D’une part, cette immense production alimentaire est une propriété privée et est gérée dans un souci de profit. La classe dirigeante – c’est-à-dire les milliardaires, l’oligarchie financière, les capitalistes – est heureuse de laisser des millions des gens meurent, tant que leur richesse continue de croître. Ils réduisent les dépenses publiques et poussent la classe ouvrière dans un tel désespoir que, même dans un pays capitaliste avancé comme les États-Unis, un adulte sur quatre a du mal à se nourrir.
D’un autre côté, les classes dirigeantes des différents pays ne peuvent pas s’unir pour résoudre cette crise, même si elles le voulaient, car le capitalisme les oblige à entrer en concurrence directe les unes avec les autres. Les intérêts contradictoires des différents États-nations se traduisent par des hausses périodiques des prix et des pénuries d’approvisionnement.

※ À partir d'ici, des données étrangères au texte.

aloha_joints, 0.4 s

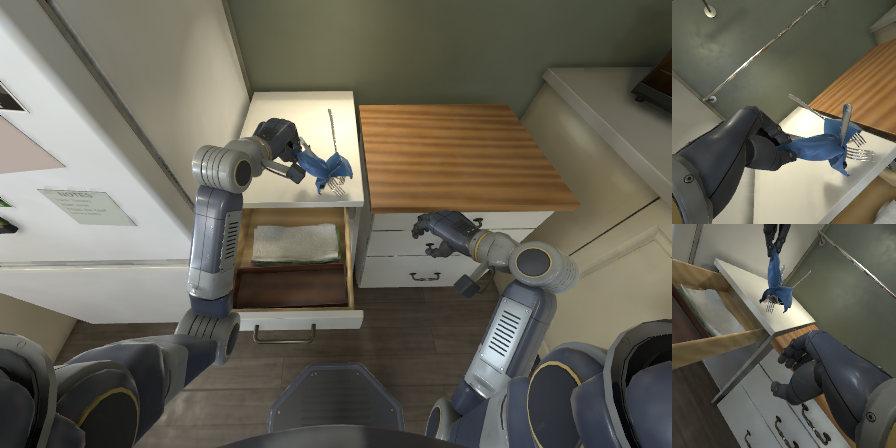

Pour mettre fin à cela statu quo Dans un pays où neuf millions de personnes meurent de faim chaque année, la production alimentaire mondiale doit être réorganisée en fonction des besoins et non du profit. Pour y parvenir, il faut arracher les leviers de l’économie des mains des capitalistes et les remettre entre les mains de la classe ouvrière du monde entier. Une fois le pouvoir de la classe capitaliste brisé, la guerre entre les nations cesserait et les immenses ressources de la planète pourraient être planifiées.
Pour sauver des millions de personnes de la mort et de la famine, c’est le système capitaliste qui doit mourir. Ce n’est pas un slogan abstrait : c’est la tâche urgente à laquelle est confrontée l’humanité tout entière.